Downsides to sandboxing

  • Sandboxing incurs extra setup and teardown cost. How big this cost is depends on many factors, including the shape of the build and the performance of the host OS. For Linux, sandboxed builds are rarely more than a few percent slower. Setting --reuse_sandbox_directories can mitigate the setup and teardown cost.

  • Sandboxing effectively disables any cache the tool may have. You can mitigate this by using persistent workers, at the cost of weaker sandbox guarantees.

  • Multiplex workers require explicit worker support to be sandboxed. Workers that do not support multiplex sandboxing run as singleplex workers under dynamic execution, which can cost extra memory.

Debugging

Follow the strategies below to debug issues with sandboxing.

Deactivated namespaces

On some platforms, such as Google Kubernetes Engine cluster nodes or Debian, user namespaces are deactivated by default due to security concerns. If the /proc/sys/kernel/unprivileged_userns_clone file exists and contains a 0, you can activate user namespaces by running:

   sudo sysctl kernel.unprivileged_userns_clone=1

Rule execution failures

The sandbox may fail to execute rules because of the system setup.

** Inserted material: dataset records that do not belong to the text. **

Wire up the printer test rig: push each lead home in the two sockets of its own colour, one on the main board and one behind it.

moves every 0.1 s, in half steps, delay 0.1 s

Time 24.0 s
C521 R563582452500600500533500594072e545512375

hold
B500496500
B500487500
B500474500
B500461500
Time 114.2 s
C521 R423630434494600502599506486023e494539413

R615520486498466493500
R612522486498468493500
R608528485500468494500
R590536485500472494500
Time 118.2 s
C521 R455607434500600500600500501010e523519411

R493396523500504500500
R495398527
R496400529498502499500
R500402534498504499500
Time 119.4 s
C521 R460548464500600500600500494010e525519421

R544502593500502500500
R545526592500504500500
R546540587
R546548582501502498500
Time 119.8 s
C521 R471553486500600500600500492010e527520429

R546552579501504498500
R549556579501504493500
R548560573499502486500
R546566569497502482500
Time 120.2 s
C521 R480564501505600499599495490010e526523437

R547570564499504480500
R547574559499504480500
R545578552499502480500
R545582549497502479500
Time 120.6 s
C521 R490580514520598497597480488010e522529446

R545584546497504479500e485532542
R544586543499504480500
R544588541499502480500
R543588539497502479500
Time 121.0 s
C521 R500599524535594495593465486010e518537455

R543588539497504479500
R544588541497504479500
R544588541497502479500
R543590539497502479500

If you see a message like namespace-sandbox.c:633: execvp(argv[0], argv): No such file or directory, try to deactivate the sandbox with --strategy=Genrule=local for genrules, and --spawn_strategy=local for other rules.

Detailed debugging for build failures

If your build failed, use --verbose_failures and --sandbox_debug to make Bazel show the exact command it ran when your build failed, including the part that sets up the sandbox.

Example error message:

ERROR: path/to/your/project/BUILD:1:1: compilation of rule
'//path/to/your/project:all' failed:

Sandboxed execution failed, which may be legitimate (such as a compiler error),
or due to missing dependencies. To enter the sandbox environment for easier
debugging, run the following command in parentheses. On command failure, a bash
shell running inside the sandbox will then automatically be spawned

namespace-sandbox failed: error executing command
  (cd /some/path && \
  exec env - \
    LANG=en_US \
    PATH=/some/path/bin:/bin:/usr/bin \
    PYTHONPATH=/usr/local/some/path \
  /some/path/namespace-sandbox @/sandbox/root/path/this-sandbox-name.params --
  /some/path/to/your/some-compiler --some-params some-target)

You can now inspect the generated sandbox directory and see which files Bazel created and run the command again to see how it behaves.

Note that Bazel does not delete the sandbox directory when you use --sandbox_debug. Unless you are actively debugging, you should disable --sandbox_debug because it fills up your disk over time.